Camp de Kuttenberg, 18 juin 1742.

Les palmes de la paix254-a font cesser les alarmes,
Au tranquille olivier nous suspendons nos armes.
Déjà l'on n'entend plus le sanguinaire son
Du tambour redoutable et du tonnant clairon;
Et ces champs que la Gloire, en exerçant sa rage,
Souillait de sang humain, de morts et de carnage,
Cultivés avec soin, fourniront en trois mois
L'heureuse et l'abondante image
D'un pays régi sous des lois.
Ces vaillants guerriers que l'intérêt des maîtres
Ou rendait ennemis, ou tels faisait paraître,
De la douce amitié resserrant les liens,
Se prêtent des secours et partagent leurs biens.
La Mort l'apprend, frémit, et ce monstre barbare,
De la Discorde en vain secouant les flambeaux.
Se replonge dans le Tartare,
Attendant des crimes nouveaux.
O Paix! heureuse Paix! répare sur la terre
Tous les maux que lui fit la destructive guerre;
Et que ton front paré de renaissantes fleurs,
Jusqu'à jamais serein, prodigue tes faveurs!
Mais, quel que soit l'espoir sur lequel tu te fonde,
Je le dis sans détour, et tu n'auras rien fait,
Si tu ne peux bannir deux monstres de ce monde.
L'Ambition et l'Intérêt.255-a

Ma muse, qui s'emporte quelquefois, vient de produire ces stances; l'imagination se réchauffe encore de temps en temps chez moi, lorsque les affaires dont je suis souvent surchargé le permettent.
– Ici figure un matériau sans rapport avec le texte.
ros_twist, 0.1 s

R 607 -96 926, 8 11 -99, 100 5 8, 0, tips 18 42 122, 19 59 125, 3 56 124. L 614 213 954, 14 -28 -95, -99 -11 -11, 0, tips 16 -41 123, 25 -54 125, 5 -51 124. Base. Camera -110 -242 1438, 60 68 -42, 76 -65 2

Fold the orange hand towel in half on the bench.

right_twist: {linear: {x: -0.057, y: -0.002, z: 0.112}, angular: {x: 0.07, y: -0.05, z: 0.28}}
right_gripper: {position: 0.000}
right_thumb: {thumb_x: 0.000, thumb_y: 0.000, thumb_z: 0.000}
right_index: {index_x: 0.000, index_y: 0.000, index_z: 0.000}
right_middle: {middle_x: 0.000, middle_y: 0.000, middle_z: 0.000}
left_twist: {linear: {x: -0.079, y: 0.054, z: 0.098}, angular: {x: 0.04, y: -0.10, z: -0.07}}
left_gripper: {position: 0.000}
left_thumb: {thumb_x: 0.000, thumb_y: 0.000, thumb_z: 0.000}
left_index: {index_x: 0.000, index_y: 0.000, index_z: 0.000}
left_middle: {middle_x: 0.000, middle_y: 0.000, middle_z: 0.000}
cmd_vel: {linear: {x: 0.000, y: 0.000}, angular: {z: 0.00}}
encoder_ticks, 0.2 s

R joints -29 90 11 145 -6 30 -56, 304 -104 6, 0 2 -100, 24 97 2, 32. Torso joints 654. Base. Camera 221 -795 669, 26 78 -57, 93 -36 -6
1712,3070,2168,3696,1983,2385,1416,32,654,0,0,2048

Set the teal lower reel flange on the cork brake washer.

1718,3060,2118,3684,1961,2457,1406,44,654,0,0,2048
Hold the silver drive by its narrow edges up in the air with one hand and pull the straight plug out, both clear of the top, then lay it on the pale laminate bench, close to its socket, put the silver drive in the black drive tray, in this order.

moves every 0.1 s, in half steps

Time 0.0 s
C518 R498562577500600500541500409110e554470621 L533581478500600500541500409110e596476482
Ce sera à Charlottenbourg que je compte retrouver mon Apollon, quoique les soins et l'âge en doivent diminuer le <230>feu. Si je vois qu'il me refuse totalement, je me jetterai dans l'éloquence et la morale. Nous passerons des jours heureux, du moins raisonnables, car nous raisonnerons beaucoup.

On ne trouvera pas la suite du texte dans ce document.